Genetic Syndromes
Genetic syndromes are caused by an abnormality in the genome, such as a missing or extra piece or copy of a chromosome or an error in the DNA. These syndromes and the impact of their associated abnormalities can vary greatly, and often require additional medical attention at the time of delivery.
The Cardinal Glennon St. Louis Fetal Care Institute has an on-site dedicated prenatal genetic counselor. Our genetic counselor and the team of SLUCare Physician Group specialists have the experience and technology to accurately prenatally diagnose these syndromes, as well as assist the family in preparing for delivery and beyond.
Genetic diagnoses that the Cardinal Glennon St. Louis Fetal Care Institute follows include:
- 22q deletion syndrome (DiGeorge syndrome) - This is a genetic condition in which a small portion of chromosome 22 is deleted or missing.
- Monosomy X (Turner syndrome) - This syndrome happens only to females. In most cases, females have two "X" chromosomes; however the affected individual might have only one or a missing piece of the second.
- Prune Belly Syndrome (Eagle-Barrett Syndrome) - Most often occurring in boys, babies born with this condition have poorly developed or missing abdominial muscles, undescended testicals (males), and an expanded bladder.
- Skeletal dysplasias (e.g. achondroplasia, osteogenesis imperfecta, thanatophoric dysplasia, etc.) - A class that encompasses more than 400 disorders with a variety of structural findings.

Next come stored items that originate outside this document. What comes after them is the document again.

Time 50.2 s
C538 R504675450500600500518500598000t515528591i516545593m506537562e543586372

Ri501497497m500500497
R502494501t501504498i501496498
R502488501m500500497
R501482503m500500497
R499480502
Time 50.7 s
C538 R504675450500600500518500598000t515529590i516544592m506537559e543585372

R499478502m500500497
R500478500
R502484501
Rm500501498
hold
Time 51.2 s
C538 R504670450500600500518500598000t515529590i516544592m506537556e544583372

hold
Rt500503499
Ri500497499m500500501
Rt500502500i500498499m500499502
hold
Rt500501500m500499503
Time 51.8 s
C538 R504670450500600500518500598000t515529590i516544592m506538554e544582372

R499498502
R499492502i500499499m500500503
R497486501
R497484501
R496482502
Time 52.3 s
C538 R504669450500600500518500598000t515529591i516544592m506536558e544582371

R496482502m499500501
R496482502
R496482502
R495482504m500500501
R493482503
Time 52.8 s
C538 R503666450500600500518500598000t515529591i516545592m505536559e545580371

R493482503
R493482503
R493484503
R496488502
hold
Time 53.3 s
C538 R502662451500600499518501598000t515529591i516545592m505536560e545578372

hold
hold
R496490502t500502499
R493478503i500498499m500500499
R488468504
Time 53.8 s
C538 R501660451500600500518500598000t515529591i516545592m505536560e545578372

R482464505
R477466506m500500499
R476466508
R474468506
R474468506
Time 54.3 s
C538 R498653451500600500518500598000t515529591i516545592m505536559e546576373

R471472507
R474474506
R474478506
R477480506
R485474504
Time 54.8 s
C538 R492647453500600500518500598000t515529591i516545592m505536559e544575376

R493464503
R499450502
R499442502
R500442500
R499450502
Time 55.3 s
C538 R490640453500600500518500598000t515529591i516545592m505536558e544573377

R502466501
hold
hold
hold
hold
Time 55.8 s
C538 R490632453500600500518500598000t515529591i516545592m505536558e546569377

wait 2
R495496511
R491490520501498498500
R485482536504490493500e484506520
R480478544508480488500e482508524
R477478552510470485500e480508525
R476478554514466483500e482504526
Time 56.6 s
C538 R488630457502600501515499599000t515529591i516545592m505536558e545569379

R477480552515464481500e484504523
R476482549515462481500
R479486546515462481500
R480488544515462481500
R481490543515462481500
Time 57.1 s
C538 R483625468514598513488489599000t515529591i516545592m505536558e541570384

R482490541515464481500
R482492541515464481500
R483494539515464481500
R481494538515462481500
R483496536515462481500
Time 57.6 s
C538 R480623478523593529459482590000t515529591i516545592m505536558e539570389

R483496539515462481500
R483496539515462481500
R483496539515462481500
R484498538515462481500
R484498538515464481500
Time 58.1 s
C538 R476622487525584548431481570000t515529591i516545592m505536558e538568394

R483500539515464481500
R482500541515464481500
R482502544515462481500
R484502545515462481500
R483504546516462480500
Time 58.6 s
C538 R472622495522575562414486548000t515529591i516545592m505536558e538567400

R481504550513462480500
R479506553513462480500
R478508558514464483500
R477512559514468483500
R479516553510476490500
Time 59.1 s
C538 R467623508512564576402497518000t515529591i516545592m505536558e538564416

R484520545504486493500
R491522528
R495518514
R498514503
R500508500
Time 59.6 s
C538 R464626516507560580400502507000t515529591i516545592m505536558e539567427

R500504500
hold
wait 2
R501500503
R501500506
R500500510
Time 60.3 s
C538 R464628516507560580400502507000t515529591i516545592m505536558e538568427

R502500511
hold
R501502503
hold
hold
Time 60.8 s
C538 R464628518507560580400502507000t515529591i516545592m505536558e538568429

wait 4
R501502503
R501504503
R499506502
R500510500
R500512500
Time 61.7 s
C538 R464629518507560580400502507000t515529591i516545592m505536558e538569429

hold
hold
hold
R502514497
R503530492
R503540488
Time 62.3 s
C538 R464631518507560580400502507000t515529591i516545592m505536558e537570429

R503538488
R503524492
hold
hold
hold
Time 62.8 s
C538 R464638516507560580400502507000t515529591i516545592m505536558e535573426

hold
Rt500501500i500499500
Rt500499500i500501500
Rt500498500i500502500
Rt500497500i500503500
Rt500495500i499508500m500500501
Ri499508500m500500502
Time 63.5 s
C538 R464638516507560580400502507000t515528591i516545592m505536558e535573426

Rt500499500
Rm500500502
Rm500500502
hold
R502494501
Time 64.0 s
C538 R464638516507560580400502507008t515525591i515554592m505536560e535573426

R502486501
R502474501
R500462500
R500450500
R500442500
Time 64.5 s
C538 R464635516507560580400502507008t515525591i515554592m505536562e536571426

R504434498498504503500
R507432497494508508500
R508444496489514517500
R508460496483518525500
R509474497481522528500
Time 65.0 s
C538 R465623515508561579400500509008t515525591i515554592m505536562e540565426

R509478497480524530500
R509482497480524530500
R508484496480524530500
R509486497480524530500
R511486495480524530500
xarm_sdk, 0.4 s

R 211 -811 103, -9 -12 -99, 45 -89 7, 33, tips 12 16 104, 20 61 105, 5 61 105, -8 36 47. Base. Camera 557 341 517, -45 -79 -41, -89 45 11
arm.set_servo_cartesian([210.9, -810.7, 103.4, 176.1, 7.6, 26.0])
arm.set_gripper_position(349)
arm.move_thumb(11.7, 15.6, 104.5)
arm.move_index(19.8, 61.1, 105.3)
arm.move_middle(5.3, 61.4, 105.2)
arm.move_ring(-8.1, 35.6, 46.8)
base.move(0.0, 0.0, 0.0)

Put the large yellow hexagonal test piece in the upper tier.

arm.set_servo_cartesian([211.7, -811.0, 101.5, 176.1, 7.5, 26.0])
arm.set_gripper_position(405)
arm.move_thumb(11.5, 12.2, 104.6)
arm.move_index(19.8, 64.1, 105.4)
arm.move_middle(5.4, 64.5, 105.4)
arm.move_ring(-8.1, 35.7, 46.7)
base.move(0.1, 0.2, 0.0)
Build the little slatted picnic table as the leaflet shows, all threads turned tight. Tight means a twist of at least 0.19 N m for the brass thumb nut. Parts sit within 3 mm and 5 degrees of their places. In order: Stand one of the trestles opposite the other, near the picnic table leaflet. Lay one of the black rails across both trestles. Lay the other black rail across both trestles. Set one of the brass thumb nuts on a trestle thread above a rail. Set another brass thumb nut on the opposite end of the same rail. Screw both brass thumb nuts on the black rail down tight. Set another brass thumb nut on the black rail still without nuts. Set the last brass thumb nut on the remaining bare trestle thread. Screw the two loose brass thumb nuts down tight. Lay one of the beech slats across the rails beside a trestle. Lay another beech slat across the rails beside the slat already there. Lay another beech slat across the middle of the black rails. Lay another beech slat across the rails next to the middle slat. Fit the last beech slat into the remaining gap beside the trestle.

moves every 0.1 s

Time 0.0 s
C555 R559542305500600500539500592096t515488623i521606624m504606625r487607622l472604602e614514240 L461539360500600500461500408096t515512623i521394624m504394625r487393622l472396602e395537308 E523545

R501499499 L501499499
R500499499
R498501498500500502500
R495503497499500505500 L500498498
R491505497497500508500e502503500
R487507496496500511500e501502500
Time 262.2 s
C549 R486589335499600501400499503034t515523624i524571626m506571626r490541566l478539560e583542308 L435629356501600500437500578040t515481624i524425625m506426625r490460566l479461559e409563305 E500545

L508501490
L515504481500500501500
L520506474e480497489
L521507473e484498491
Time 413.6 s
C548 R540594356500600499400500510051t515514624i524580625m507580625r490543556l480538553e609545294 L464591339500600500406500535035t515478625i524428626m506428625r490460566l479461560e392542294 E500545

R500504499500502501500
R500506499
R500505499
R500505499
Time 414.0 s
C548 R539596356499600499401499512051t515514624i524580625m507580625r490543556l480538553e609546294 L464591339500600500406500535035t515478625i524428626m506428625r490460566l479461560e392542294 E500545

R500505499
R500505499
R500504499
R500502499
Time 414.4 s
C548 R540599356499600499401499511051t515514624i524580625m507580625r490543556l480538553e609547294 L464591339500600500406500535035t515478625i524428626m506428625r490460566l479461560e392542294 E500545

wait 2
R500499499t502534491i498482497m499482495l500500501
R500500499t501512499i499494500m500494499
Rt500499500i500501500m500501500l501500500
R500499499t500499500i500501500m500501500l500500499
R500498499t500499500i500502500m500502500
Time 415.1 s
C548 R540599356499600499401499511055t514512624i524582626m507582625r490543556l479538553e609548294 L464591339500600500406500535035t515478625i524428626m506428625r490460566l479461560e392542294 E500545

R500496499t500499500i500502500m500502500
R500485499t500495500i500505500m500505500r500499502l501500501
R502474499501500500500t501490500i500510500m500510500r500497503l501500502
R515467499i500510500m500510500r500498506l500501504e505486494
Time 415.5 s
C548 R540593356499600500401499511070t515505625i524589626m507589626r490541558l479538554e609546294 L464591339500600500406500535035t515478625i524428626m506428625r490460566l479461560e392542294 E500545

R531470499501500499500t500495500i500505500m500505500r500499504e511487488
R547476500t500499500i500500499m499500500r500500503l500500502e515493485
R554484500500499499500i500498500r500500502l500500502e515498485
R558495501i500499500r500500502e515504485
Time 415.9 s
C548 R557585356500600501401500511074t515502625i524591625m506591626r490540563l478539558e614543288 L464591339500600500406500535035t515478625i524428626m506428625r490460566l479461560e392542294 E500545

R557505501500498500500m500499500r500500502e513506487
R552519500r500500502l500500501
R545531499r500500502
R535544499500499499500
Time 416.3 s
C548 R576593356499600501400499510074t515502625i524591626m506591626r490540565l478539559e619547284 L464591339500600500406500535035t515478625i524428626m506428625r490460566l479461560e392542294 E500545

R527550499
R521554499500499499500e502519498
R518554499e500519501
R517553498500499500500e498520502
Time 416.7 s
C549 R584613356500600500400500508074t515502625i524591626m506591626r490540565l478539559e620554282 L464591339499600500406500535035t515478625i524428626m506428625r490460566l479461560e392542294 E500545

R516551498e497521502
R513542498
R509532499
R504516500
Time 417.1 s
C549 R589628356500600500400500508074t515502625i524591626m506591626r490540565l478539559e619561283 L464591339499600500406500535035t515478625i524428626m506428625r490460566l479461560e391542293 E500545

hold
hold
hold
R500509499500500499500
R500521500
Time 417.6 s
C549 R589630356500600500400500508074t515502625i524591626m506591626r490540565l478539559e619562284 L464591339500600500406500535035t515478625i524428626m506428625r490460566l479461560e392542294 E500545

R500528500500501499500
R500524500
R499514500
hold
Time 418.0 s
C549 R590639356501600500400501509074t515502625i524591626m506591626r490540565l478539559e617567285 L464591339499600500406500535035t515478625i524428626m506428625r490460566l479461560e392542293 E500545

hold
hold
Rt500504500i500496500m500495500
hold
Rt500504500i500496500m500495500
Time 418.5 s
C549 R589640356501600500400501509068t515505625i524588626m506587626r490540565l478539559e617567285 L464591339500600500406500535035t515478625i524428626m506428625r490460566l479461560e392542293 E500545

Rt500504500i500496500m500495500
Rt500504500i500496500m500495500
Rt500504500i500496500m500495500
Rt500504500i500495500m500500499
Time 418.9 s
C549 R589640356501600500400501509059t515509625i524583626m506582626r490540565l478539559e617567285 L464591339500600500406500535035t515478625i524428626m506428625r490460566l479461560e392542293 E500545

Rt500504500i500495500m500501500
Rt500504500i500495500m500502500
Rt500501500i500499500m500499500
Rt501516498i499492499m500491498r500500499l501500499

- Trisomy 13 (Patau syndrome) - This syndrome happens when a person has three copies of chromosome #13 instead of the usual two, for a total of 47 chromosomes.
- Trisomy 18 (Edwards syndrome) - This condition is caused when a person has three copies of chromosome #18 instead of the usual two.
- Trisomy 21 (Down syndrome) - This condition is caused when an individual has three copies of chromosome #21 instead of the usual two.